Posted by barbararachkoscoloreddust
A: Last spring I viewed Ursula von Rydingsvard’s exhibition at the National Museum of Women in the Arts. One thing that stayed with me is her wall text, “Why Do I Make Art by Ursula von Rydingsvard” in which she listed a few dozen benefits that art-making has brought to her life.
I want to share some of my own personal reasons here, in no particular order. My list keeps changing, but these are true at least for today.
1. Because I love the entire years-long creative process – from foreign travel whereby I discover new source material, to deciding what I will make, to the months spent in the studio realizing my ideas, to packing up my newest pastel painting and bringing it to my Virginia framer’s shop, to seeing the framed piece hanging on a collector’s wall, to staying in touch with collectors over the years and learning how their relationship to the work changes.
2. Because I love walking into my studio in the morning and seeing all of that color! No matter what mood I am in, my spirit is immediately uplifted.
3. Because my studio is my favorite place to be… in the entire world. I’d say that it is my most precious creation. It’s taken more than twenty-two years to get it this way. I hope I never have to move!
4. Because I get to listen to my favorite music all day or to Public Radio stations.

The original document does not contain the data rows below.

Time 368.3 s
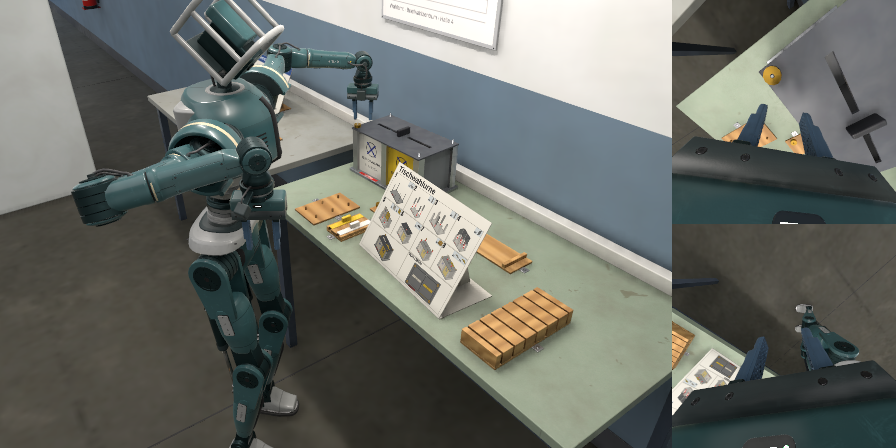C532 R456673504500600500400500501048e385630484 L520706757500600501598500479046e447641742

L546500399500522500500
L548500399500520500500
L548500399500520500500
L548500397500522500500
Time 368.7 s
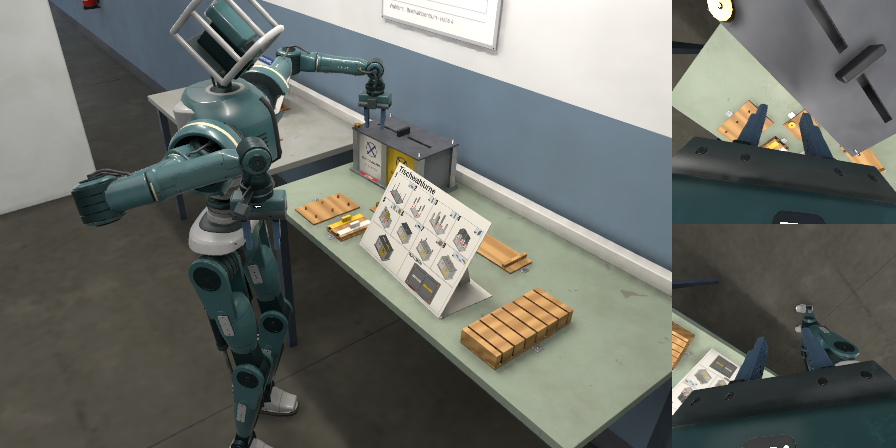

5. Because when I am working in the studio, if I want, I can tune out the world and all of it’s urgent problems. The same goes for whatever personal problems I am experiencing.
6. Because I am devoted to my medium. How I use pastel continually evolves. It’s exciting to keep learning about its properties and to see what new techniques will develop.
7. Because I have been given certain gifts and abilities and that entails a sacred obligation to USE them. I could not live with myself were I to do otherwise.
8. Because art-making gives meaning and purpose to my life. I never wake up in the morning wondering, how should I spend the day? I have important work to do and a place to do it. I know this is how I am supposed to be spending my time on earth.
9. Because I have an enviable commute. To get to my studio it’s a thirty-minute walk, often on the High Line early in the morning before throngs of tourists have arrived.
10. Because life as an artist is never easy. It’s a continual challenge to keep forging ahead, but the effort is also never boring.
11. Because each day in the studio is different from all the rest.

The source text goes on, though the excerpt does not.